JAYAPURA, KOMPAS — Program wajib belajar 12 tahun di Provinsi Papua belum berjalan optimal. Rata-rata lama sekolah di Papua baru mencapai tujuh tahun, yakni dari kelas I sekolah dasar hingga kelas VII sekolah menengah pertama.
Hal itu disampaikan Sekretaris Dinas Pendidikan dan Kebudayaan Provinsi Papua Protasius Lobya di Jayapura, Jumat (14/9/2018). Protasius mengatakan, kondisi itu dominan terjadi pada siswa di wilayah Pegunungan Tengah Papua.
Menurut laporan dari lapangan yang diterimanya, Protasius mengatakan, angka putus sekolah siswa SD hingga SMP paling banyak berada di 15 kabupaten di wilayah Pegunungan Tengah Papua, di antaranya Lanny Jaya, Tolikara, Yalimo, Jayawijaya, Puncak, dan Puncak Jaya.
Kondisi itu juga menyebabkan angka buta huruf di Papua masih tinggi. Data dari Dinas Pendidikan dan Kebudayaan Provinsi Papua, angka buta huruf di Papua mencapai 24 persen atau sekitar 600.000 warga yang belum dapat membaca dan menulis.

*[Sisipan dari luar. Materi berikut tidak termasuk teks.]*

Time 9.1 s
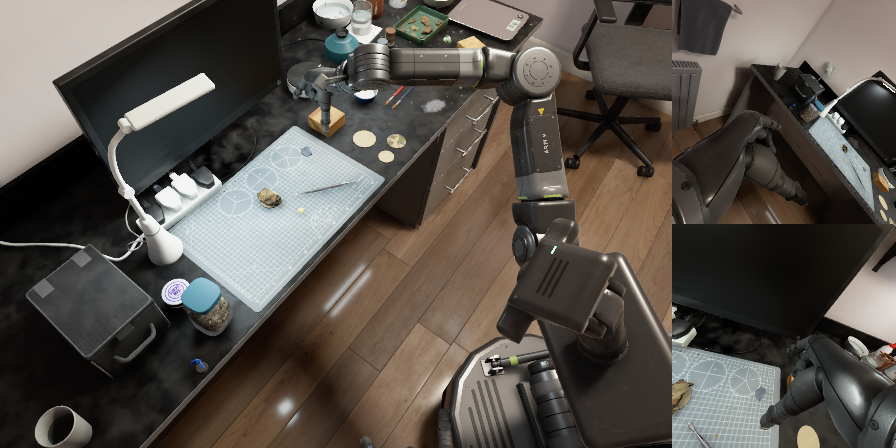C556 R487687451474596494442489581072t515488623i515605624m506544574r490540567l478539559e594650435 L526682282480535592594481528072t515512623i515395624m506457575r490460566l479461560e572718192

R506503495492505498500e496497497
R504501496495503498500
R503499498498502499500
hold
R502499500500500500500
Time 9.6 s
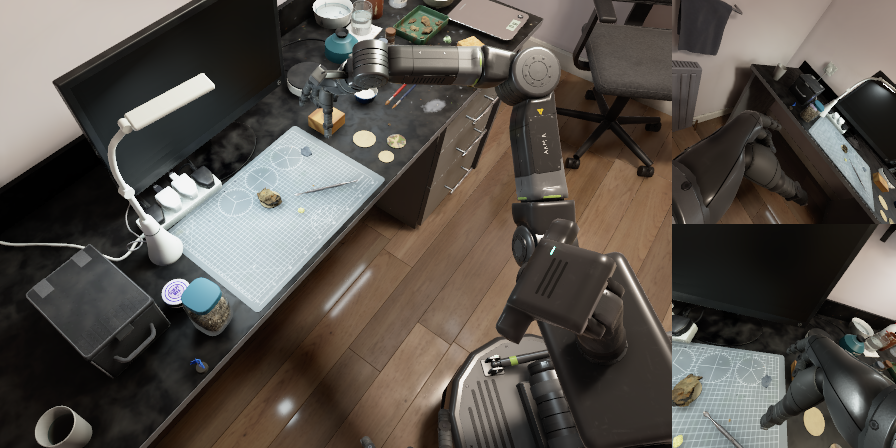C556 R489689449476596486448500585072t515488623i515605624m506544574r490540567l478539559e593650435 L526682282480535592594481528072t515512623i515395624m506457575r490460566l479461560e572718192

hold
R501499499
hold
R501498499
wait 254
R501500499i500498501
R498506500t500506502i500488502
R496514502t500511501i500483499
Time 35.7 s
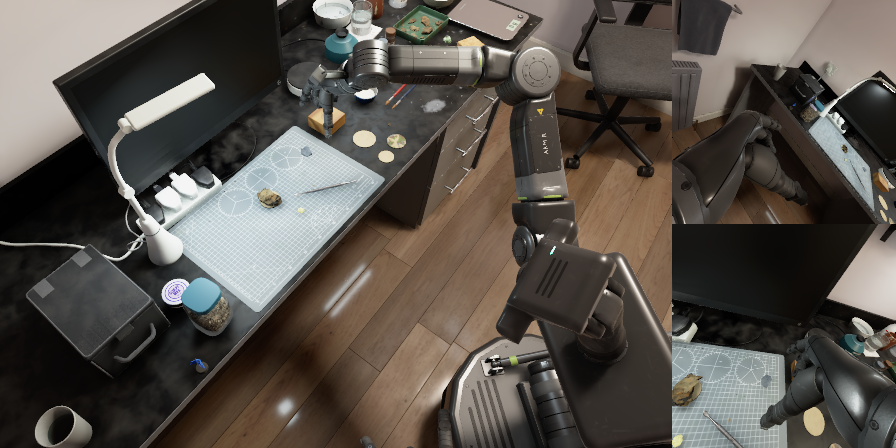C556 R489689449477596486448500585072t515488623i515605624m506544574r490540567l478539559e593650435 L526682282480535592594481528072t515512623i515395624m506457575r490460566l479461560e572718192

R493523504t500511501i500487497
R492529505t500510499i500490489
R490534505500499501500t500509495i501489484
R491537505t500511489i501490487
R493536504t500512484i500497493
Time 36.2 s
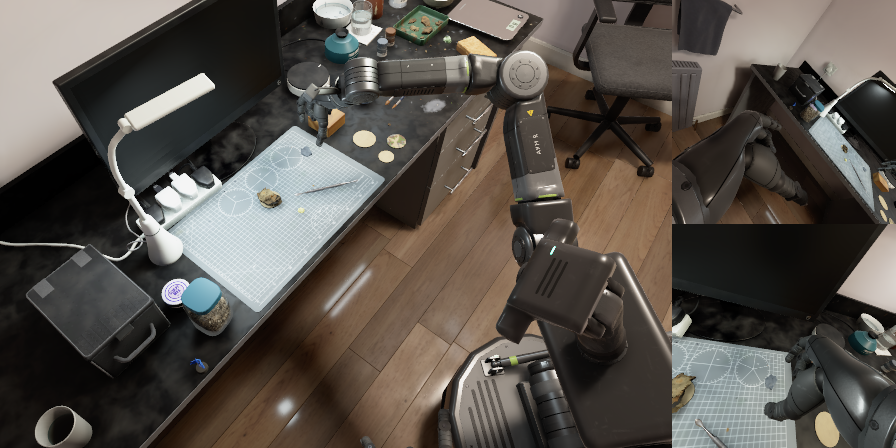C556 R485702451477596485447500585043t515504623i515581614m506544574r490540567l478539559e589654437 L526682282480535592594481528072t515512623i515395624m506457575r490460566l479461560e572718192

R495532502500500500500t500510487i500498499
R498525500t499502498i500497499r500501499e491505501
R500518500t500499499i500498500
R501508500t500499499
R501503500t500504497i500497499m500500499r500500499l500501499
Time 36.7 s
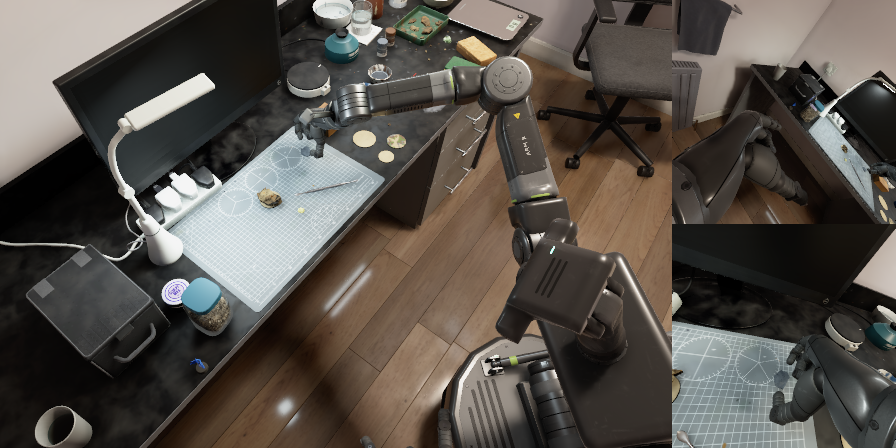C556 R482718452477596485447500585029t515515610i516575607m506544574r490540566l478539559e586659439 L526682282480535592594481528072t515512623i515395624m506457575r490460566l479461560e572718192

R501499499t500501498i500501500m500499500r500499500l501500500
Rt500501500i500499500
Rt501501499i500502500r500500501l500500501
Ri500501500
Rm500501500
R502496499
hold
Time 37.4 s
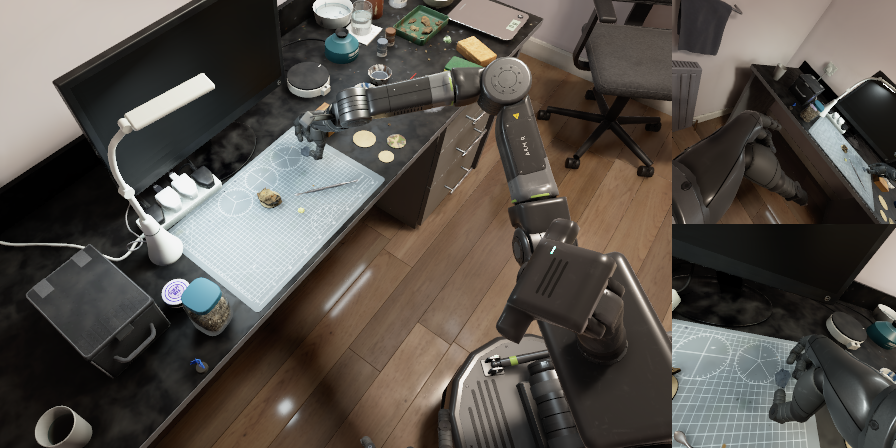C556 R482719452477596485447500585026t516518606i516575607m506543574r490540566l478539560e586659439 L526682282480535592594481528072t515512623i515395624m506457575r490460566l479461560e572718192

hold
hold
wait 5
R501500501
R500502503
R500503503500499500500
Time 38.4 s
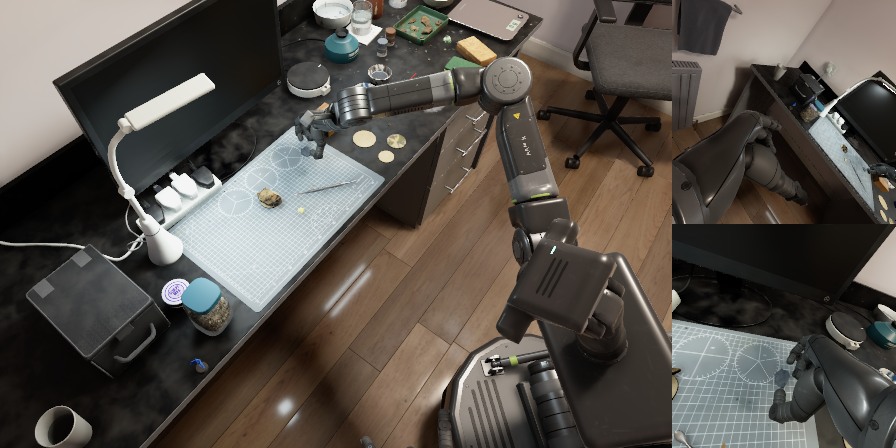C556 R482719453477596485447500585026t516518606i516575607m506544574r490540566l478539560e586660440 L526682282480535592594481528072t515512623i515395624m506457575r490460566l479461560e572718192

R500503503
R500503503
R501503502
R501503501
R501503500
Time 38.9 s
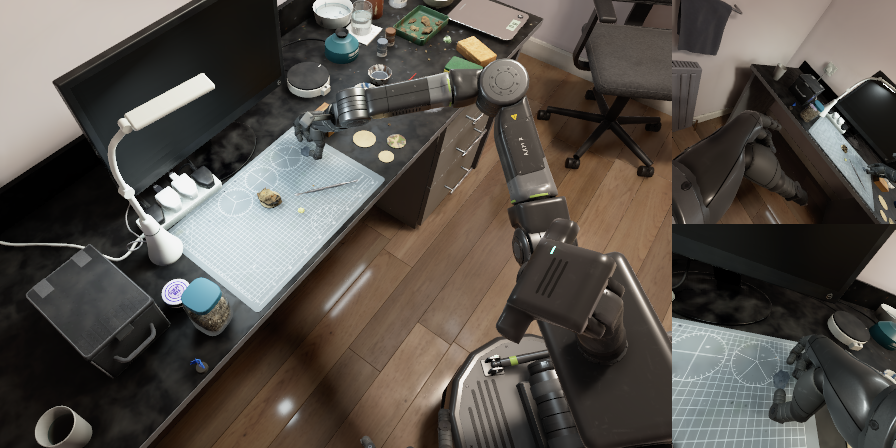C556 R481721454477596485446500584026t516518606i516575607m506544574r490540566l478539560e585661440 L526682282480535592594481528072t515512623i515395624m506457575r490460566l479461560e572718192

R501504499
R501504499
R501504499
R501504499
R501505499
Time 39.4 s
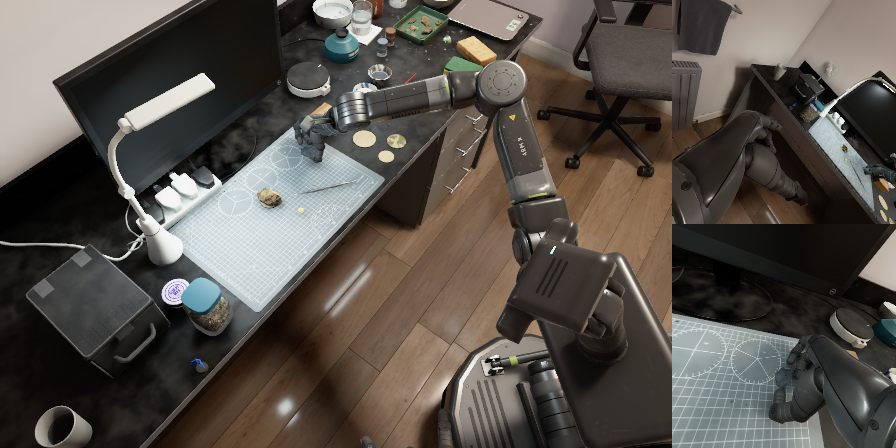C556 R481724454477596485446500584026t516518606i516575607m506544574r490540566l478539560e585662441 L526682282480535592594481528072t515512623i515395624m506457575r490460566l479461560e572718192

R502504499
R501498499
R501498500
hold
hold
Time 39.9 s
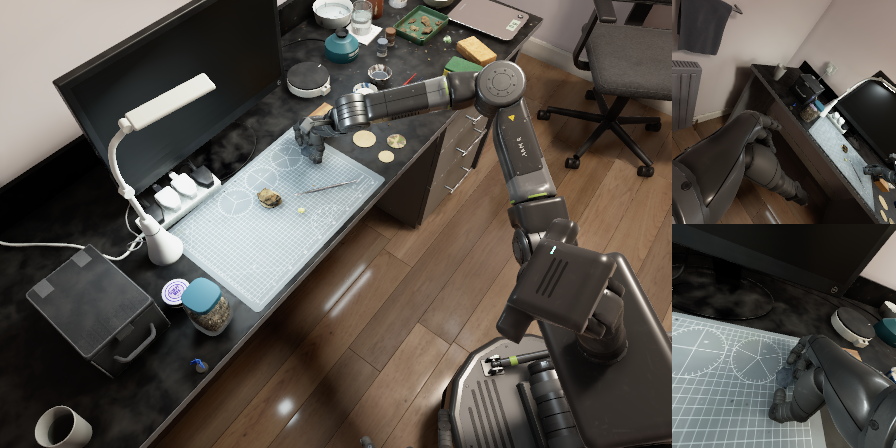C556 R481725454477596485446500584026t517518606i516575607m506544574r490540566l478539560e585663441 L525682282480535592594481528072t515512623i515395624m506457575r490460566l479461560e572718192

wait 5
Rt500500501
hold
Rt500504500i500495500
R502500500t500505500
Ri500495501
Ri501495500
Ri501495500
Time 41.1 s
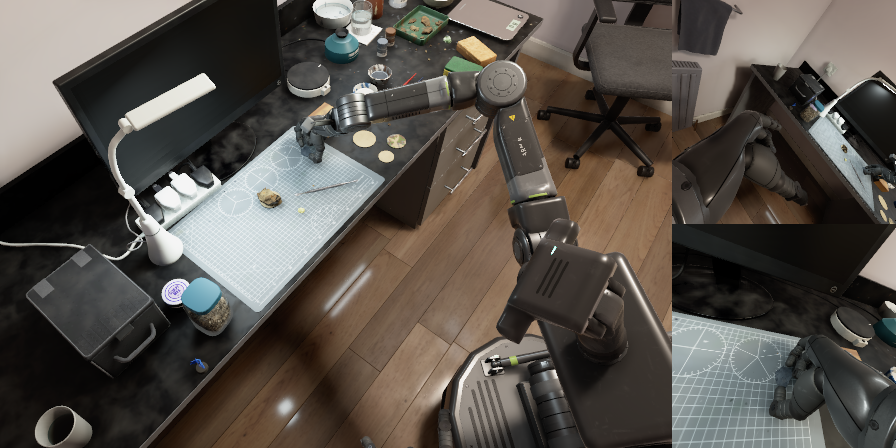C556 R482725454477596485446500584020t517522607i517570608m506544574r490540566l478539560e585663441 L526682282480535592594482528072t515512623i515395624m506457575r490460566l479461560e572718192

”Siswa yang putus sekolah di 15 kabupaten itu biasanya berdomisili di pedalaman yang minim akses transportasi,” ujar Protasius.
Ia menuturkan, minimnya akses dan sarana transportasi membuat anak-anak kesulitan menjangkau sekolah. Sementara rata-rata sekolah terletak di ibu kota distrik (setingkat kecamatan).
Protasius mengemukakan, jarak ideal sekolah dengan rumah siswa seharusnya maksimal 3 kilometer. ”Namun, di pedalaman, jarak kampung ke sekolah bisa mencapai puluhan kilometer. Para siswa berangkat dari rumah pagi hari dan tiba di sekolah siang hari,” ujarnya.
Ia berpendapat, satu-satunya solusi untuk meningkatkan partisipasi wajib belajar di sekolah adalah membangun program sekolah berasrama di pusat distrik. Hal itu dapat dilakukan pemerintah daerah.
”Selain bangunan asrama, pemda juga harus menyediakan tenaga pengajar dan biaya operasional. Seharusnya dana otonomi khusus untuk sektor pendidikan juga dialokasikan untuk sekolah berbasis asrama,” tutur Protasius.
Kepala Dinas Komunikasi dan Informatika Kabupaten Tolikara Derwes Jikwa mengatakan, pihaknya telah membangun empat sekolah asrama sejak tahun 2015 untuk menyiapkan sumber daya manusia yang berkualitas. Setiap sekolah menampung 100-200 siswa dari jenjang SD, SMP, hingga SMA.
”Ada empat distrik yang sudah memiliki sekolah berbasis asrama, yakni Kembu, Bokondini, Kanggime, dan Nabunage. Menurut rencana, kami akan membuka sekolah asrama di beberapa distrik lagi,” kata Derwes.